We say that \(S_1\) and \(S_2\) form a Beauville structure for G.

Research activity around Beauville groups has been very intense since the beginning of this century; see, for example, the survey papers [4, 7, 8, 16]. Catanese [5] showed that a finite abelian group is a Beauville group if and only if it is isomorphic to \(C_n\times C_n\), with \(n>1\) and \(\gcd (n,6)=1\). A remarkable result, proved independently by Guralnick and Malle [13] and by Fairbairn, Magaard and Parker [9], is that every non-abelian finite simple group other than \(A_5\) is a Beauville group.

After abelian groups the most natural class of finite groups to consider are nilpotent groups. The study of nilpotent Beauville groups is reduced to that of Beauville p-groups. The smallest non-abelian Beauville p-groups were determined by Barker, Boston and Fairbairn [1]. Also in [1], it was shown that there are non-abelian Beauville p-groups of order \(p^n\) for every \(p\ge 5\) and every \(n\ge 3\). In [22], Stix and Vdovina constructed infinite series of Beauville p-groups, for every prime p, by considering quotients of ordinary triangle groups. Another infinite family of Beauville p-groups, for p an odd prime, was given by Gül and Uria-Albizuri [14]. Later on, Di Domenico, Gül and Thillaisundaram [6] provided more infinite families of Beauville p-groups, for every prime p. It is also worth mentioning that Fernández-Alcober, Gül and Vannacci [12] showed that the numbers of Beauville and non-Beauville p-groups of fixed order behave asymptotically the same as the number of 2-generator groups of the same order.

On the other hand, in the specific case of p-groups, Fernández-Alcober and Gül [11, Theorem 2.5] extended Catanese’s criterion from abelian groups to a much wider family, including all p-groups of exponent \(p^e\) having the property that

$$\begin{aligned} x^{p^{e-1}}=y^{p^{e-1}} \, \,\, \text { if and only if } \, \,\, (xy^{-1})^{p^{e-1}}=1 \end{aligned}$$

for every xy in the group, and in particular all groups of order at most \(p^{\hspace{.4pt}p}\).
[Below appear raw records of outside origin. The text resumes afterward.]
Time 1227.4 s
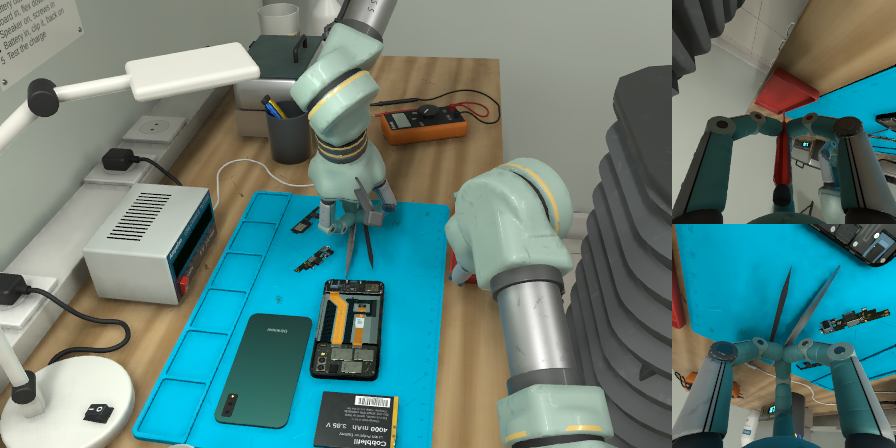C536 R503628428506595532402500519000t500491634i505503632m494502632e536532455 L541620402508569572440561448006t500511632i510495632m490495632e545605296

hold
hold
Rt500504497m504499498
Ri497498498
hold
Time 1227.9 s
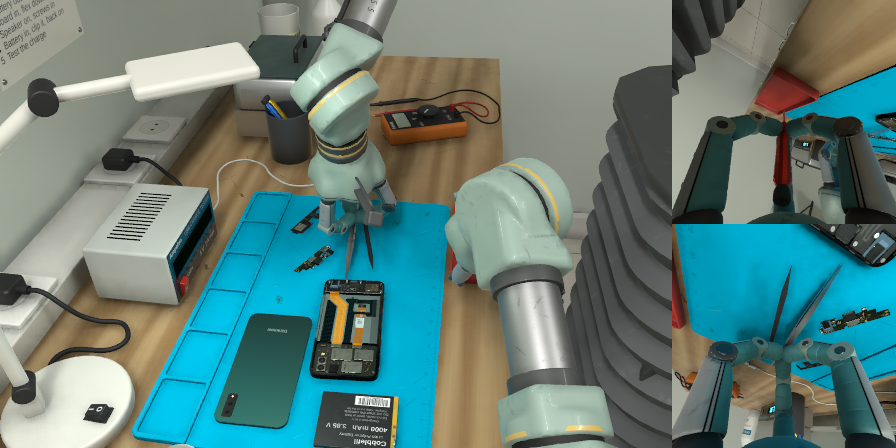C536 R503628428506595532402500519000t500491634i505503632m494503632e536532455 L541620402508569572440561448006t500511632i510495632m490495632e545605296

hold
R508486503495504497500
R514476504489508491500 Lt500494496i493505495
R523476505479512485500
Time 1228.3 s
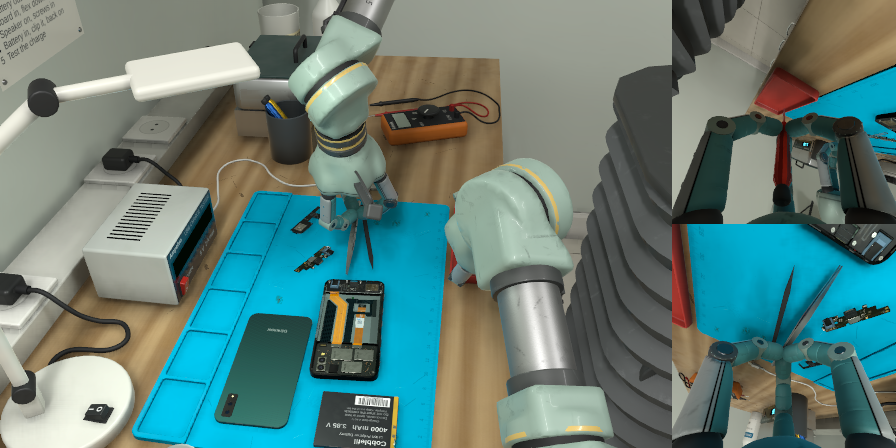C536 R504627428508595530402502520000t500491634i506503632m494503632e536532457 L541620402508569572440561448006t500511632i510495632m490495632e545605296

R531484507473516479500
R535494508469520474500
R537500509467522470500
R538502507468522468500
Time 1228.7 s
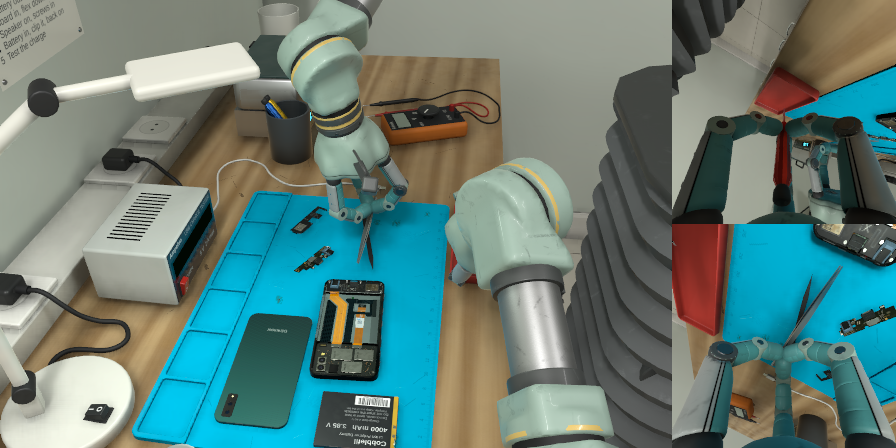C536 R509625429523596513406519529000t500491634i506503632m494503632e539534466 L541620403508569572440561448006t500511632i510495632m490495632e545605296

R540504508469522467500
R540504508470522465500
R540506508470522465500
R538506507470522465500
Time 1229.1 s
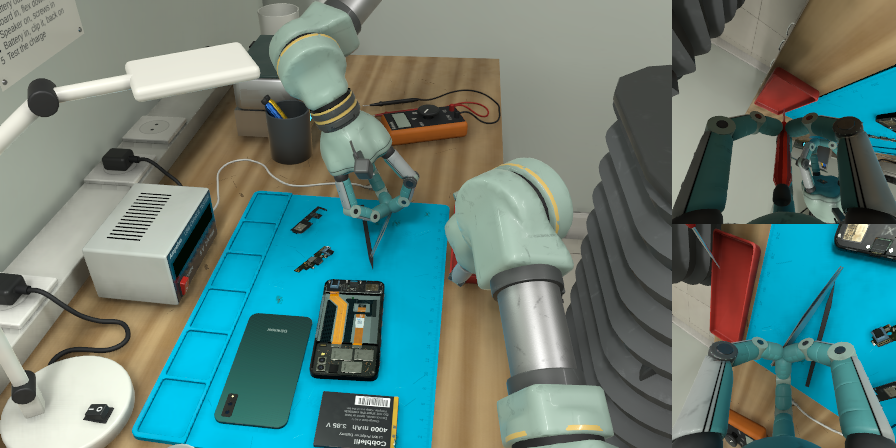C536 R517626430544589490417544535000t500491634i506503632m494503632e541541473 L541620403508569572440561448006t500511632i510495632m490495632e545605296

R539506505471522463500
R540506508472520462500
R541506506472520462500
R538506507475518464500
More precisely, if G is such a 2-generator group of exponent \(p^e\), then

$$\begin{aligned} G \text { is a Beauville group if and only if } p\ge 5 \text { and } |G^{p^{e-1}}|\ge p^2. \end{aligned}$$
(3)

This criterion is not valid for all finite p-groups, and in [11, Corollary 2.12] there are infinitely many examples (among which infinitely many p-groups of maximal class with an abelian maximal subgroup) for which (3) fails to hold.
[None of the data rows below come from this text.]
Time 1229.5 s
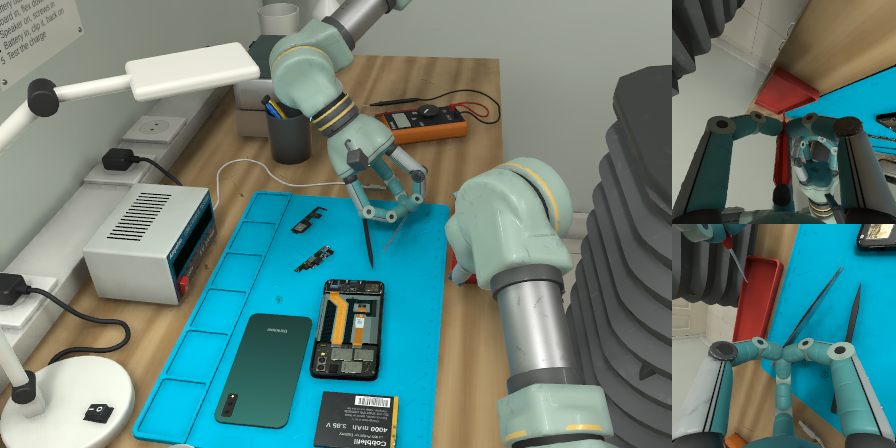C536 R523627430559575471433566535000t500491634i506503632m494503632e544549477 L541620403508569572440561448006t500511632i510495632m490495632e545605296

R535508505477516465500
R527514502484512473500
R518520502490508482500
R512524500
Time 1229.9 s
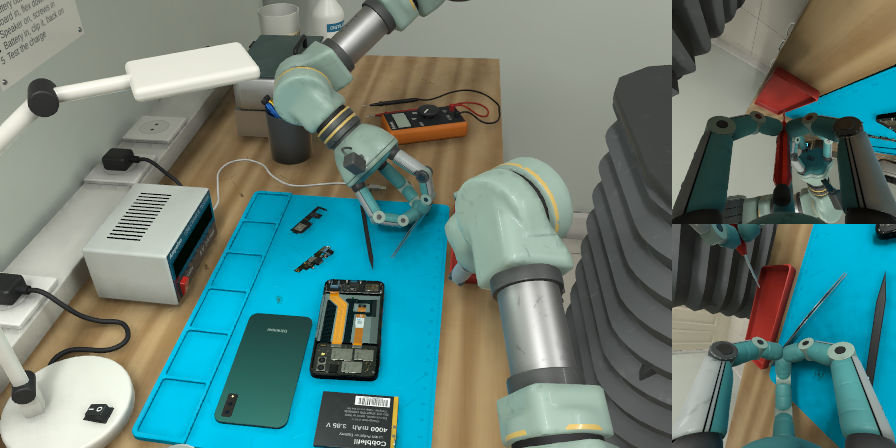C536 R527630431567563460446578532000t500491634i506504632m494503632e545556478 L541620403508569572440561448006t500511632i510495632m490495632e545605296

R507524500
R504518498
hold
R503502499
Note that different Beauville structures in the same group can give rise to non-isomorphic Beauville surfaces. However, determining all Beauville structures in the group is a difficult task in general, due to the effect of conjugacy in (1). In any case, it is interesting to obtain as many Beauville structures as possible in a Beauville group. The finite p-groups considered in [11, Theorem 2.5] have a good behaviour in this respect, since they have the property that every lift of a Beauville structure of \(G/\Phi (G)\cong C_p\times C_p\) is a Beauville structure of G. We say that a Beauville p-group G is of tame type if this property holds in G; otherwise, we say that G is of wild type. Thus, all p-groups with good power structure are of tame type. However, as a careful analysis shows, all counterexamples to (3) given in [11, Corollary 2.12] are also of tame type.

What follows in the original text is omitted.